Antes de adentrarnos en
el análisis de los síntomas de este contexto posdemocrático, es necesario
introducir un matiz teórico. No se puede hablar de posdemocracia sin antes analizar
qué se entiende por democracia. El concepto de democracia es un concepto, como
todo concepto político, sin un significado fijo, cuya significación es siempre
fruto de una batalla de intereses y de poder. Es un concepto en disputa que, en
la actualidad, se halla sustancialmente imbuido de la ideología liberal. La
concepción liberal de la democracia, que es hegemónica en nuestros días, se
caracteriza por subrayar la separación de poderes, la celebración de elecciones
y el reconocimiento de los derechos individuales. Desde esta óptica liberal, la
acumulación del poder político y económico en las manos de una minoría no supone
necesariamente una fricción con los elementos definitorios de la democracia.

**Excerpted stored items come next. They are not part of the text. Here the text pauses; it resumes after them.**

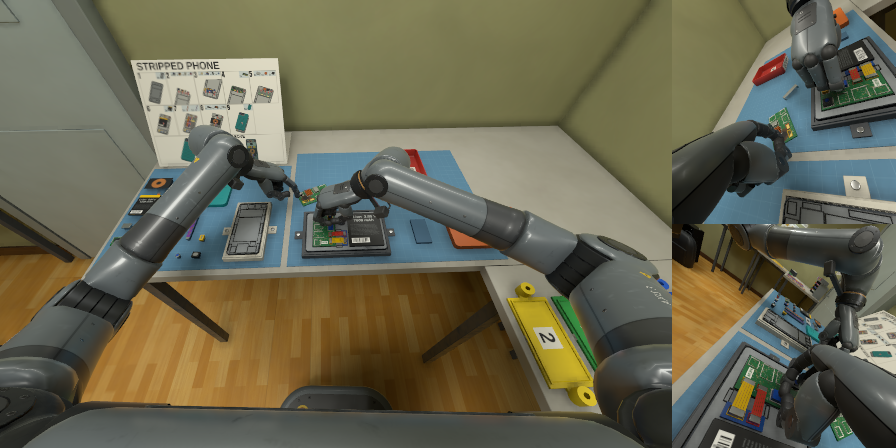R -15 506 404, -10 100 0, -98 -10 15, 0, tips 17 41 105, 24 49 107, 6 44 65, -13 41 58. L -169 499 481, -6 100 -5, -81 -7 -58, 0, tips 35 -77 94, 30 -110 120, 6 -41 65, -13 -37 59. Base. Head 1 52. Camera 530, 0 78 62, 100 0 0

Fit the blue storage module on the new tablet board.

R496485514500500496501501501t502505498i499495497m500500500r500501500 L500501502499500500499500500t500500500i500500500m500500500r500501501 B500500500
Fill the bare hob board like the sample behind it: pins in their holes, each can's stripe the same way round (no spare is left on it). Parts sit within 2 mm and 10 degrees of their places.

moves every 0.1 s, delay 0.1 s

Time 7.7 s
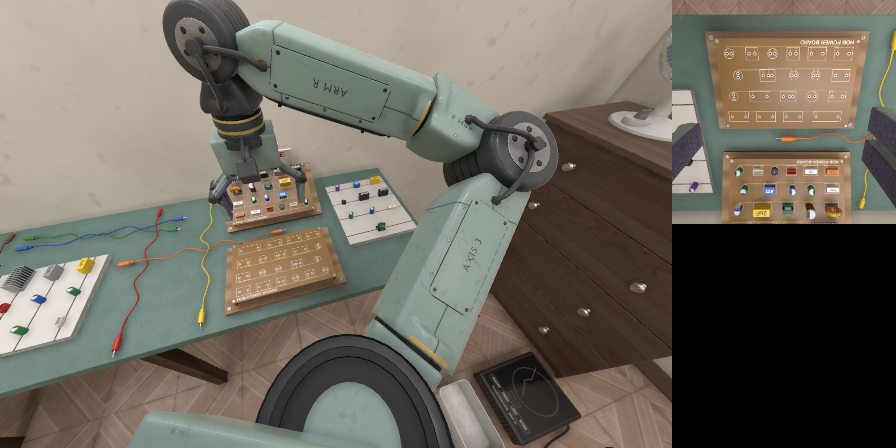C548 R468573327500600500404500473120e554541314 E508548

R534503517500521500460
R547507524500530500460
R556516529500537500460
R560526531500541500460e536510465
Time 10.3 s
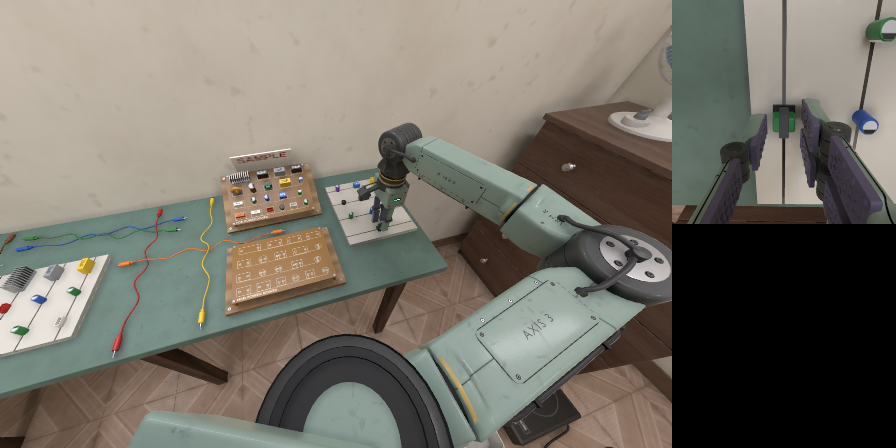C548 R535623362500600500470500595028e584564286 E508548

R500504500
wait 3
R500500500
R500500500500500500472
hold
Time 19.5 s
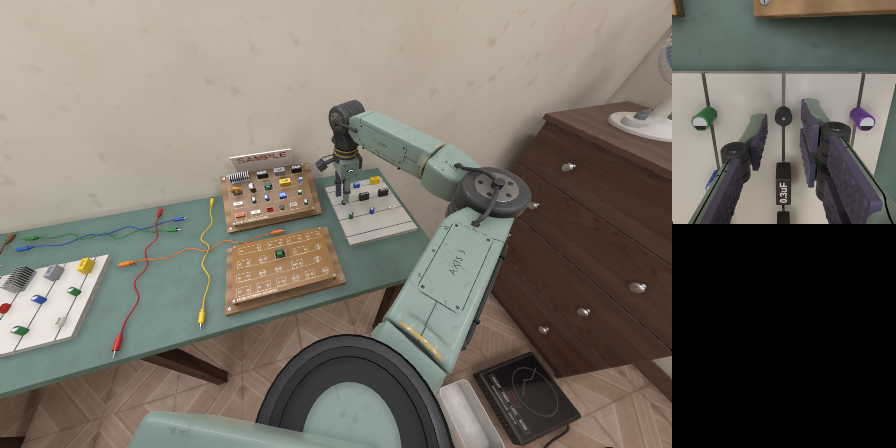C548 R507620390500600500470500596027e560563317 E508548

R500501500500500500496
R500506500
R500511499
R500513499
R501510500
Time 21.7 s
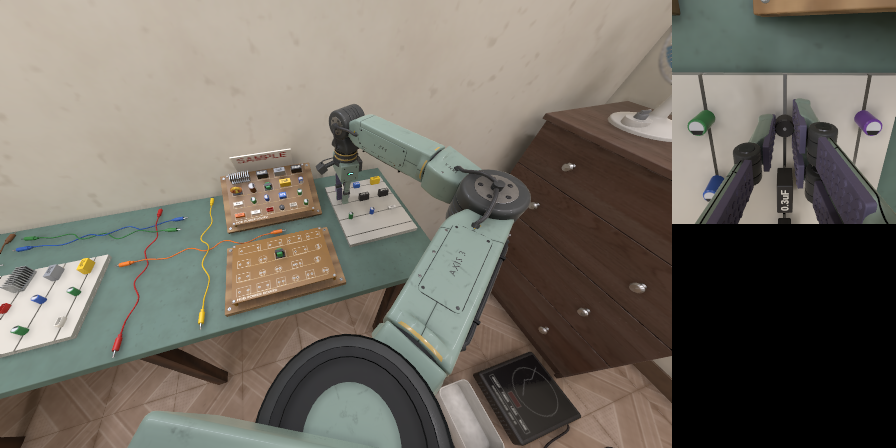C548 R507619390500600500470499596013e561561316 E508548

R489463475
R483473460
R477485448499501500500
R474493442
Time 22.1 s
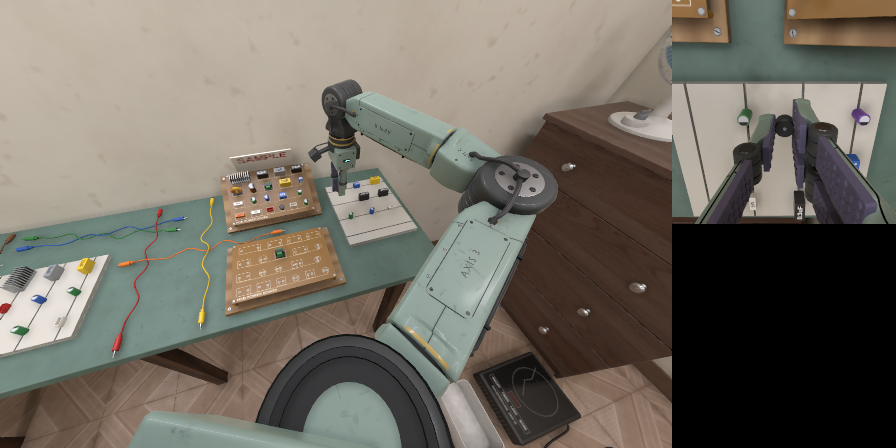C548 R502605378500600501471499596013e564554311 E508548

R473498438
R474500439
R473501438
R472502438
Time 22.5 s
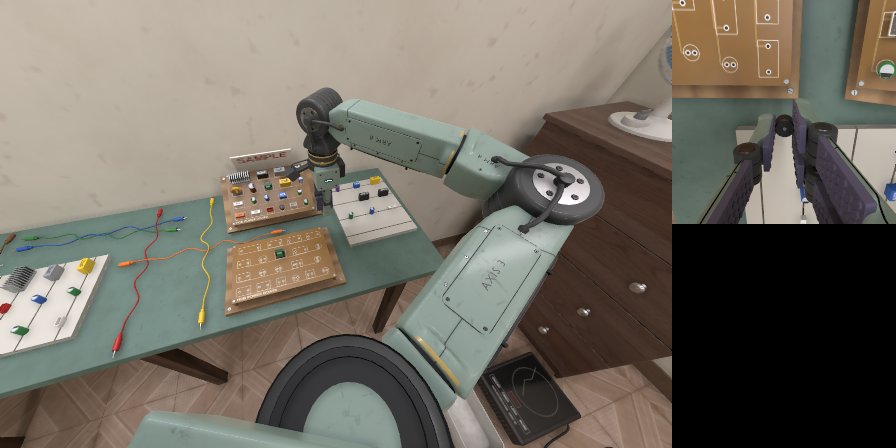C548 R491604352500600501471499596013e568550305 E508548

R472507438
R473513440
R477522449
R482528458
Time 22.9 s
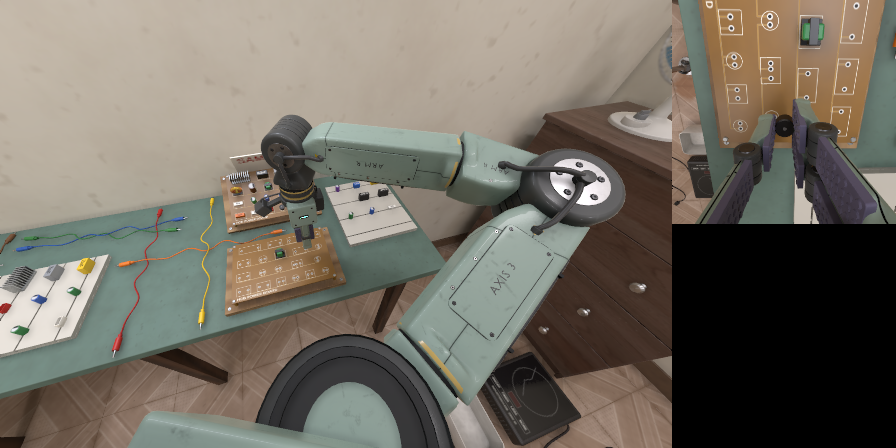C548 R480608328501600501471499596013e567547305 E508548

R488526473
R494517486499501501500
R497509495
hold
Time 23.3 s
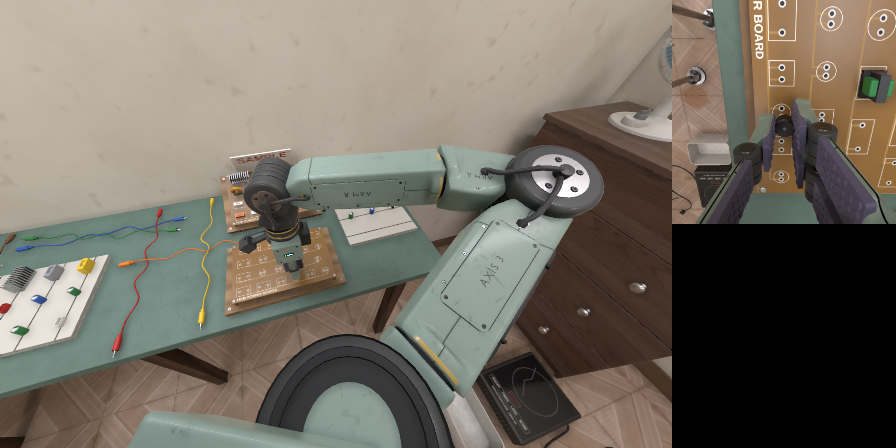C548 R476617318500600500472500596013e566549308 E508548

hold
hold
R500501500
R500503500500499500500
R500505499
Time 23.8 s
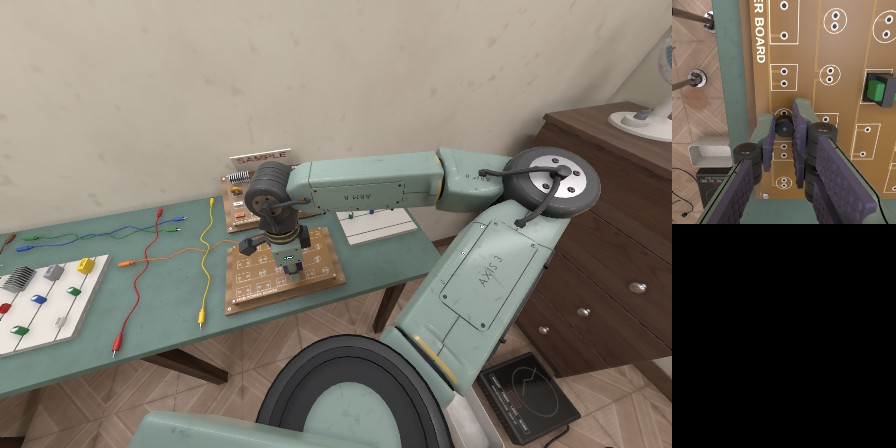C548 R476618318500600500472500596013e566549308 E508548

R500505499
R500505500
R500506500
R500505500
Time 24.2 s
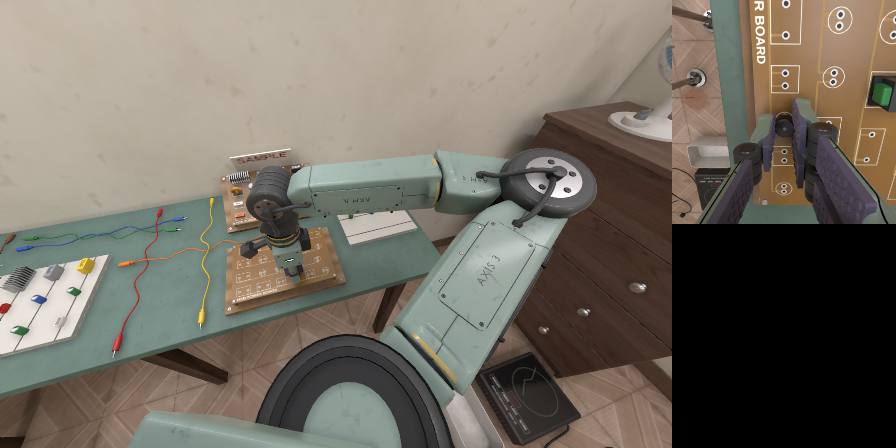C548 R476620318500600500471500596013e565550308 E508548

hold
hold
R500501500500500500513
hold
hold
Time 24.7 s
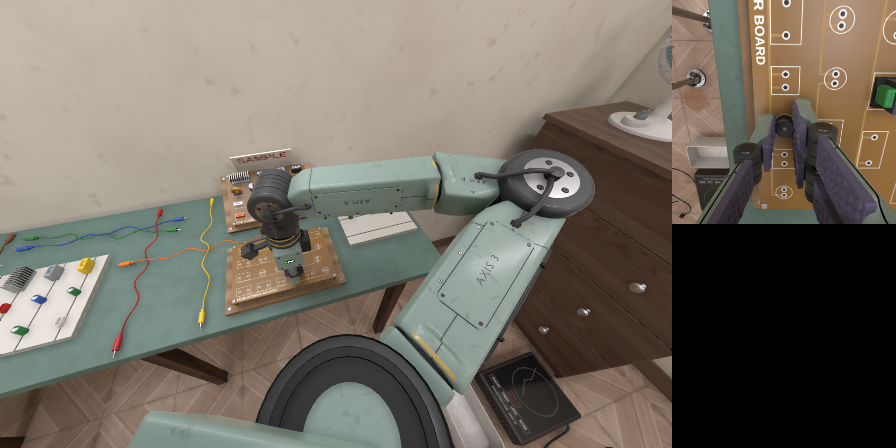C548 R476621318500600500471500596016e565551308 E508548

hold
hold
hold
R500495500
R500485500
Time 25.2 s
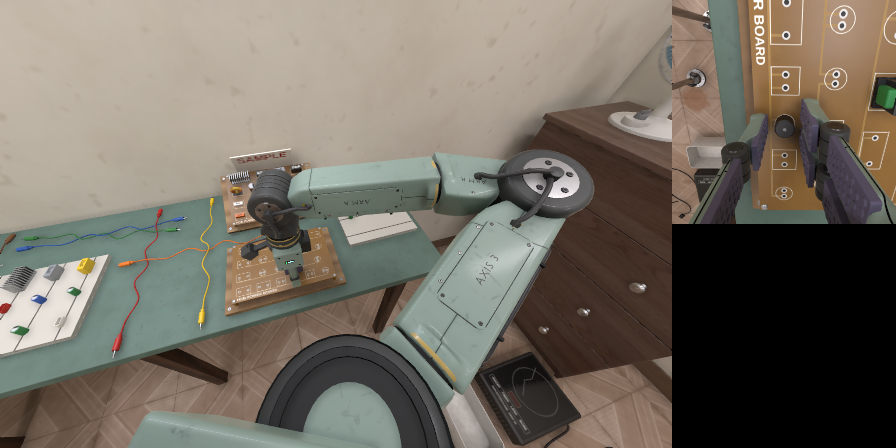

Así pues, la realidad descrita por Crouch no podría ser considerada como
posdemocrática. Para hablar de posdemocracia es preciso, por lo tanto, alejarse
de la concepción liberal de la democracia, cuestionarla y señalar algunos de
sus puntos débiles, tales como el entender las elecciones como el único modelo
de participación ciudadana, el concebir la sociedad de una manera
individualista y el tender a mantener las desigualdades económicas y sociales.
Volviendo a Crouch, la
realidad posdemocrático se plasma principalmente en dos esferas: en los
procesos políticos y en la economía. El analista más brillante de la primera
esfera ha sido Peter Mair, quien en su magnífico libro, Gobernando el vacío, desentrañó la lógica de la posdemocracia.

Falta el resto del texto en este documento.